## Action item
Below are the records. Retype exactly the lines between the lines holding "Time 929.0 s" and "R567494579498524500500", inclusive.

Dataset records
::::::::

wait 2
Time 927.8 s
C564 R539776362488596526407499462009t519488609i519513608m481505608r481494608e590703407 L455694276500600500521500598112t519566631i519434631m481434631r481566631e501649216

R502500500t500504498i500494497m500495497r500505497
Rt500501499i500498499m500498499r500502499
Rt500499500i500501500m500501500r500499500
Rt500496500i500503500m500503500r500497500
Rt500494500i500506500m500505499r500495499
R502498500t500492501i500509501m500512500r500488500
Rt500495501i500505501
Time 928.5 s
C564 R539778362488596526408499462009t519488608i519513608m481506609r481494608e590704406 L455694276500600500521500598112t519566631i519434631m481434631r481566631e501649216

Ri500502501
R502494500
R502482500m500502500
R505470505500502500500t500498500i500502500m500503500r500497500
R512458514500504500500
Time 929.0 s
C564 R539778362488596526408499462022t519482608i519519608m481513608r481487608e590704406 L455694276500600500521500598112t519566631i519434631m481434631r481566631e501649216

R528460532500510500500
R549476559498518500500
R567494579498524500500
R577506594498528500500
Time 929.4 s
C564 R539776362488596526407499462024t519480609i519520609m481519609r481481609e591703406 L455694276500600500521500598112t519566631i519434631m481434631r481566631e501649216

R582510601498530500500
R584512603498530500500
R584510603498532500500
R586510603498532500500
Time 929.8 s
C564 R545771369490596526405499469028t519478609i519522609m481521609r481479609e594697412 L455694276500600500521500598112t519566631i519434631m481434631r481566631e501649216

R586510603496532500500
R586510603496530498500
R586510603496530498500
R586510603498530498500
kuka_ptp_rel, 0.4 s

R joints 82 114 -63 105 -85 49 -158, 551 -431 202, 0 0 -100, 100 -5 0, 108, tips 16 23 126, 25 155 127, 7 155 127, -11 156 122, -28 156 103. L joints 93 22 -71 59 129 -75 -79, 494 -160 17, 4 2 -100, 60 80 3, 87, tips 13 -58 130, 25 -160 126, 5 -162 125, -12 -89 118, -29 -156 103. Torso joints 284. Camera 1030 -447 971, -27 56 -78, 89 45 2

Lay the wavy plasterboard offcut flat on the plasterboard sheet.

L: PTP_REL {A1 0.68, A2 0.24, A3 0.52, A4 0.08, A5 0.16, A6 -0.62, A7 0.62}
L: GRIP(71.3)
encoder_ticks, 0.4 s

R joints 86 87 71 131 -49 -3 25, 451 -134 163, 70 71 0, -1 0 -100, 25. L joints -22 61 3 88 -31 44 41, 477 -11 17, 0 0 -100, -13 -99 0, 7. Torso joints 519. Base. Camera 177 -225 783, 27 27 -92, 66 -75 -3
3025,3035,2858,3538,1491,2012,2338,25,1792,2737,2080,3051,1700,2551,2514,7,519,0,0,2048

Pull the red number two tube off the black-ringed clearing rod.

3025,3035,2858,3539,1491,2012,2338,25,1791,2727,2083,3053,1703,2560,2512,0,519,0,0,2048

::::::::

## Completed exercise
Time 929.0 s
C564 R539778362488596526408499462022t519482608i519519608m481513608r481487608e590704406 L455694276500600500521500598112t519566631i519434631m481434631r481566631e501649216

R528460532500510500500
R549476559498518500500
R567494579498524500500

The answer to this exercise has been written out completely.